Also, I executed the init script with the following command: sh -x /etc/init.d/celeryd start, as suggested in the documentation, and this is the output:

# sh -x /etc/init.d/celeryd start
+ SLEEP_SECONDS=5
+ DEFAULT_PID_FILE=/var/run/celery/%n.pid
+ DEFAULT_LOG_FILE=/var/log/celery/%n.log
+ DEFAULT_LOG_LEVEL=INFO
+ DEFAULT_NODES=celery
+ DEFAULT_CELERYD=-m celery.bin.celeryd_detach
+ CELERY_DEFAULTS=/etc/default/celeryd
+ test -f /etc/default/celeryd
+ . /etc/default/celeryd
+ CELERYD_NODES=w1 w2 w3 w4 w5 w6 w7 w8
+ CELERYD_OPTS=--time-limit=300 --concurrency=8
+ CELERYD_CHDIR=/srv/www/web-system/myproject
+ CELERYD_LOG_FILE=/srv/www/web-system/logs/celery/%n.log
+ CELERYD_PID_FILE=/srv/www/web-system/pids/celery/%n.pid
+ CELERYD_LOG_LEVEL=INFO
+ CELERYD_MULTI=/srv/www/web-system/myproject/manage.py celeryd_multi
+ CELERYCTL=/srv/www/web-system/myproject/manage.py celeryctl
+ CELERYD_USER=myproject
+ CELERYD_GROUP=myproject
+ export DJANGO_SETTINGS_MODULE=myproject.settings
+ CELERY_CREATE_DIRS=0
+ CELERY_CREATE_RUNDIR=0
+ CELERY_CREATE_LOGDIR=0
+ [ -z /srv/www/sistema-web/pids/celery/%n.pid ]
+ [ -z /srv/www/sistema-web/logs/celery/%n.log ]
+ CELERYD_LOG_LEVEL=INFO
+ CELERYD_MULTI=/srv/www/web-system/myproject/manage.py celeryd_multi
+ CELERYD=-m celery.bin.celeryd_detach
+ CELERYD_NODES=w1 w2 w3 w4 w5 w6 w7 w8
+ export CELERY_LOADER
+ [ -n  ]
+ dirname /srv/www/web-system/logs/celery/%n.log
+ CELERYD_LOG_DIR=/srv/www/web-system/logs/celery
+ dirname /srv/www/web-system/pids/celery/%n.pid
+ CELERYD_PID_DIR=/srv/www/web-system/pids/celery
+ [ -n yougrups ]
+ DAEMON_OPTS= --uid=myprojects
+ [ -n yougrups ]
+ DAEMON_OPTS= --uid=myprojects --gid=myprojects
+ [ -n /srv/www/web-system/myprojects ]
+ DAEMON_OPTS= --uid=myproject --gid=myproject --workdir=/srv/www/web-system/myproject
+ export PATH=/usr/local/sbin:/usr/local/bin:/usr/sbin:/usr/bin:/sbin:/bin:/usr/games:/usr/sbin:/sbin
+ check_dev_null
+ [ ! -c /dev/null ]
+ check_paths
+ [ 0 -eq 1 ]
+ [ 0 -eq 1 ]
+ start_workers
+ /srv/www/web-system/myproject/manage.py celeryd_multi start w1 w2 w3 w4 w5 w6 w7 w8 --uid=myproject --gid=myproject --workdir=/srv/www/web-system/myproject --pidfile=/srv/www/web-system/pids/celery/%n.pid --logfile=/srv/www/web-system/logs/celery/%n.log --loglevel=INFO --cmd=-m celery.bin.celeryd_detach --time-limit=300 --concurrency=8
celeryd-multi v3.0.21 (Chiastic Slide)
> Starting nodes...
    > w1.myproject: OK
    > w2.myproject: OK
    > w3.myproject: OK
    > w4.myproject: OK
    > w5.myproject: OK
    > w6.myproject: OK
    > w7.myproject: OK
    > w8.myproject: OK
+ sleep 5
+ exit 0

Then, when I check the pids dir, it is empty, and ps aux says there are no active process about it.
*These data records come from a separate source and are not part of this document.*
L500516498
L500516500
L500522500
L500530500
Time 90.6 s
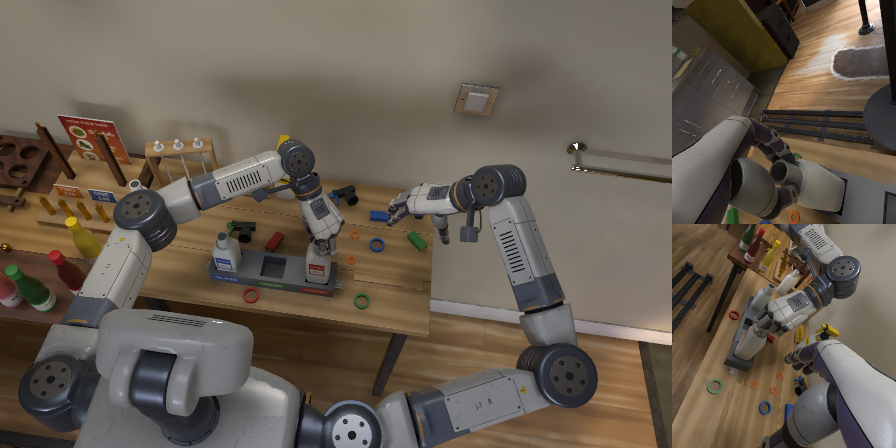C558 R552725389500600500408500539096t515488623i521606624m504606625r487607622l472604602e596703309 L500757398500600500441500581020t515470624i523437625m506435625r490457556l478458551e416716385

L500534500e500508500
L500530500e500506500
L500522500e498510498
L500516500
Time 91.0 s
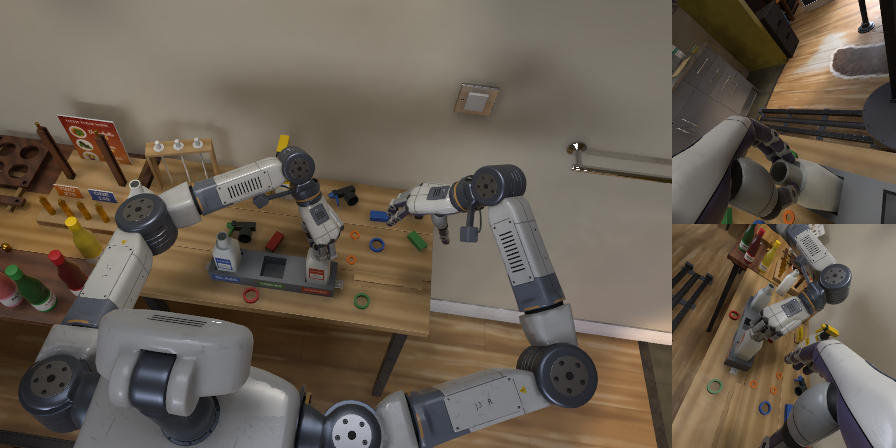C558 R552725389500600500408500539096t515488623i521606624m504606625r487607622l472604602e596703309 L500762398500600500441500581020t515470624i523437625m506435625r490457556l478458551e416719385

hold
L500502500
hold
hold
There is nothing in the logs either. I'm not using virtualenv. It just stopped working. The version of django-celery is 3.0.21. Here's my wsgi script:

#!/usr/bin/python
# -*- coding: utf-8 -*-
import os
import sys

path = '/srv/www/web-system/'
if path not in sys.path:
    sys.path.append(path)
    sys.path.append(path + 'myproject/')

os.environ['DJANGO_SETTINGS_MODULE'] = 'myproject.settings'

import djcelery
djcelery.setup_loader()

import django.core.handlers.wsgi
application = django.core.handlers.wsgi.WSGIHandler()
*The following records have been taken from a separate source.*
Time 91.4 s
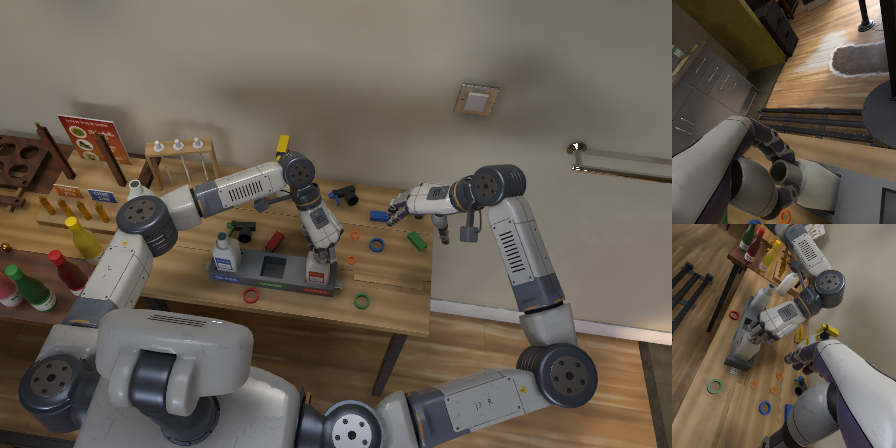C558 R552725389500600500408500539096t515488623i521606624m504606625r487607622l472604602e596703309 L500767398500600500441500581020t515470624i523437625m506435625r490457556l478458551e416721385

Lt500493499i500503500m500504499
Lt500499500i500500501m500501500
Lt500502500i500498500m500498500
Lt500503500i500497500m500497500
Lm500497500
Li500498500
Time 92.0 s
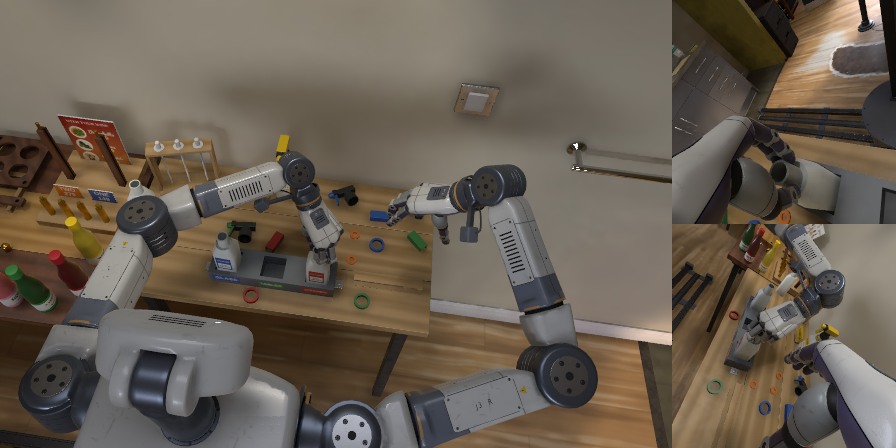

And this is my djcelery associated settings:

# For Celery & RabbitMQ:
# Create user and vhost for RabbitMQ with the following commands:
#
# $ sudo rabbitmqctl add_user myproject <mypassword>
# $ sudo rabbitmqctl add_vhost myproject
# $ sudo rabbitmqctl set_permissions -p myproject myproject ".*" ".*" ".*"
# Format: amqp://user:password@host:port/vhost
BROKER_URL = 'amqp://myproject:mypassword@localhost:5672/myproject'
import djcelery
djcelery.setup_loader()

Please, any suggestion would be really appreciated!!!! thanks in advance...

2

There are 2 answers

3
CamHart On BEST ANSWER

There's probably an error in your code. Try running it manually using

celery worker -A appname

If it throws an error, then you know that's whats wrong with it.

1
anabeto93 On

It most likely has to do with memory on your system
Info Logs [2017-08-02 10:00:32,004: CRITICAL/MainProcess] Unrecoverable error: OSError(12, 'Cannot allocate memory') Traceback (most recent call last)

I was just debugging mine thanks to @Adriaan